= Product defect =

Characteristic of a product which hinders its usability

A product defect is any characteristic of a product which hinders its usability for the purpose for which it was designed and manufactured.

Product defects arise most prominently in legal contexts regarding product safety, where the term is applied to "anything that renders the product not reasonably safe". The field of law that addresses injuries caused by defective products is called product liability.

A wide range of circumstances can render a product defective. The product may have a design defect or design flaw, resulting from the product having been poorly designed or tested, so that the design itself yields a product that can not perform its desired function. Even if the design is correct, the product may have a manufacturing defect if it was incorrectly manufactured, for example if the wrong materials are used. A product may also be considered legally defective if it lacks appropriate instructions for its use, or appropriate warnings of dangers accompanying normal use or misuse of the product.

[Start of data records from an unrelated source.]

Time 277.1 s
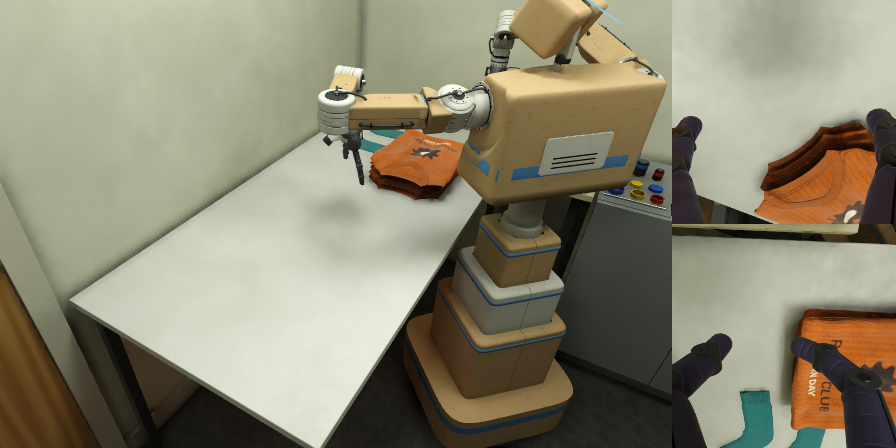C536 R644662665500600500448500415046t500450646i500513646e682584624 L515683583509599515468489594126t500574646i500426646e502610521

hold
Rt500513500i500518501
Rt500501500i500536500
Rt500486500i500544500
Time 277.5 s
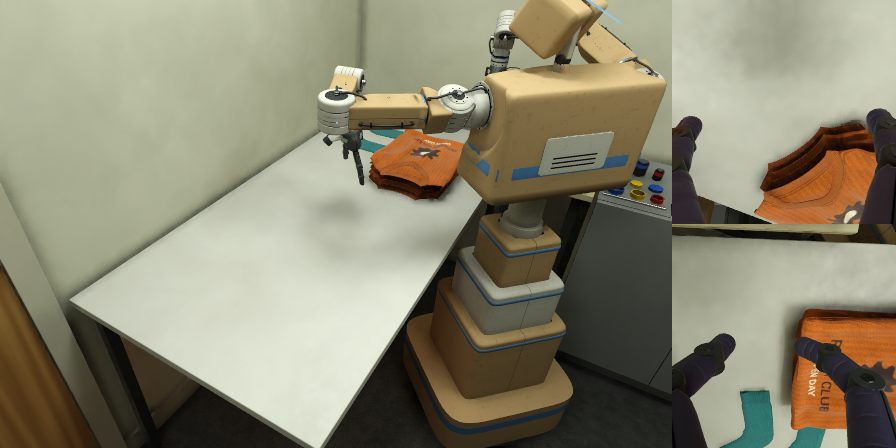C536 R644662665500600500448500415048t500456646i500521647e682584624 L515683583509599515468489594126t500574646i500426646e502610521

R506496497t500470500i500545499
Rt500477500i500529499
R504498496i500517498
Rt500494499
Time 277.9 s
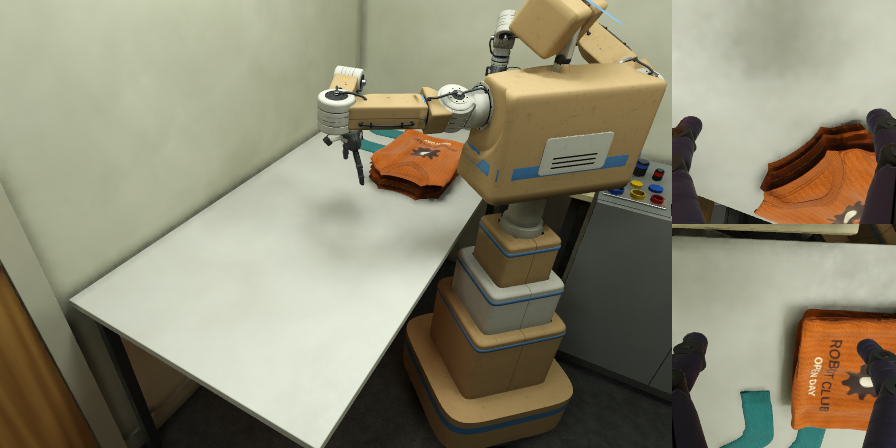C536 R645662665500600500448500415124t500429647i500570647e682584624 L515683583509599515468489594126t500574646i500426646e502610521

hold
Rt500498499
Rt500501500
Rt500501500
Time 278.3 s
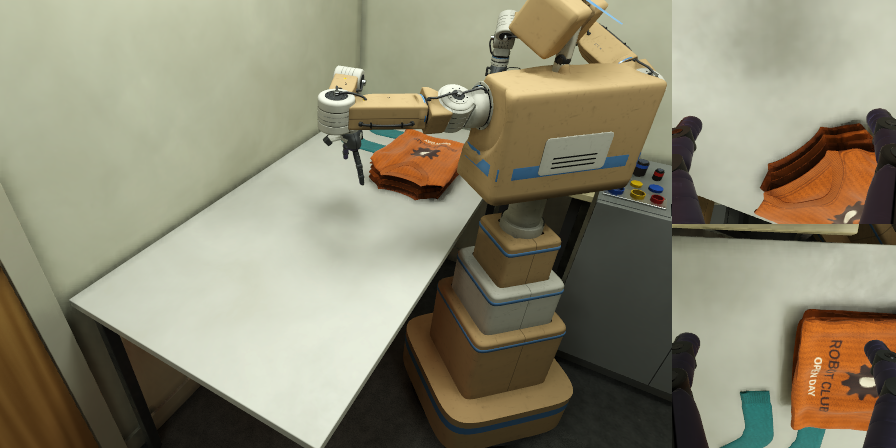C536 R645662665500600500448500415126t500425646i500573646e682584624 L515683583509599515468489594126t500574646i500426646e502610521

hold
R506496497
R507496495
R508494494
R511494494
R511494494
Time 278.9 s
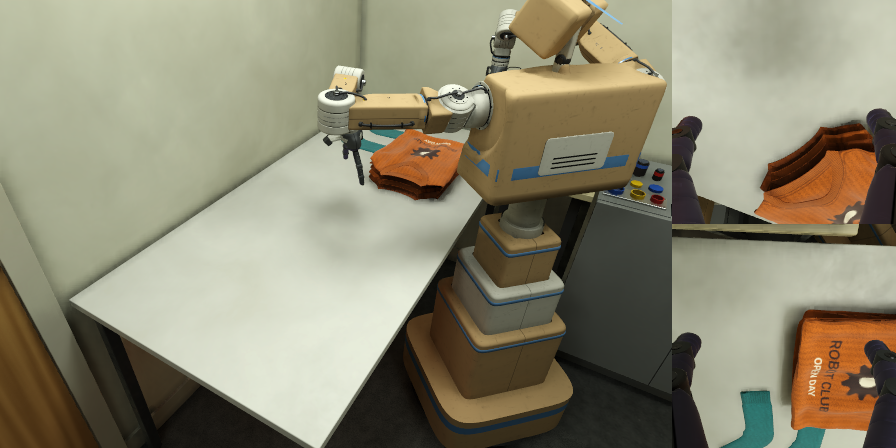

Depending on the given jurisdiction, the failure of a consumer to read the available warnings may negate causation for purposes of a defective or inadequate warning claim in a product liability suit.

A product that is defective in some way that does not render it dangerous might still be sold, with a discounted price reflecting the defect. For example, where a clothing manufacturer's inspection discovers that a line of shirts have been made with slightly uneven sleeves, the manufacturer may choose to sell these shirts at a discount, often through an outlet store and with the label cut off to indicate that the quality is not intended to reflect on the brand. For some products, rework is appropriate.

==Product quality risk in supply chain==
Product quality risk in supply chain focuses on the quality problems in the supply chain context rather in the manufacturing quality context. Tse and Tan (2009) identified the concept of "Product Quality Risk in Supply Chain" (PQR) as:

Inherent quality problems (i.e. raw materials / ingredients / production / logistics / packaging) in any of the supply members trigger a domino effect that spread through a multi-tier supply network. For this reason, it is hard for a network member to keep track of who did what, and when, to the final quality of the products. The product that a focal firm sells to the consumer comprises components made by the focal firm and the suppliers. When the product breaks down due to defects in either the firm’s component or the supplier’s component, the firm has to bear the consequences.

===In practice===
Product quality risk is an inherent part of the supply chain risks, with a tendency to comprise some or all of the risk elements, such as operational risk, disruption risk and reputational risk. For example, when lead was found in Mattel's toys, it tarnished the company's reputation, and disrupted the supply of its products in the market.

In the literature, the concept of product quality risk has not been fully investigated. Although Zsidisin stated that quality risk includes the risk of producing unsafe products that can harm the consumer, even when these defects are caused by another firm or inherited from a sub-contractor. However, neither PQR nor its domino effect in the supply chain have been thoroughly studied.

The product quality risk in global supply chain concept, though similar to "product harm crisis" (defined as defective or dangerous products) and "moral hazard problem" (defined as the outcome of asymmetric information, imperfect observability in supplier's quality), are not about the risk of product quality in a global supply chain context.

===In construction===
In construction, defects include aspects of the constructed works which are not in accordance with the scope of the project (the work which the contractor was asked to undertake) or, where the contractor has designed the work, the construction not compliant with any applicable law or with a design for the work offered by the contractor and accepted by the client or on the client's behalf. They may be "patent defects", observable in practice during or on completion of the construction process, or "latent defects", which are not visible or identifiable until a later date.

Under common law, a defect which results from the contractor's breach of contract should be put right by the client, who then sues the contractor for the costs of doing so. The NEC Engineering and Construction contract, a standard form of contract widely used in the construction industry, allows the contractor to rectify a defect at their own expense in place of the common law position, and obliges the client to allow the contractor appropriate access to undertake the rectification work. At the end of an agreed period, a defects certificate may be issued, which is intended either to certify that there are no patent defects, or to state any defects which remain outstanding.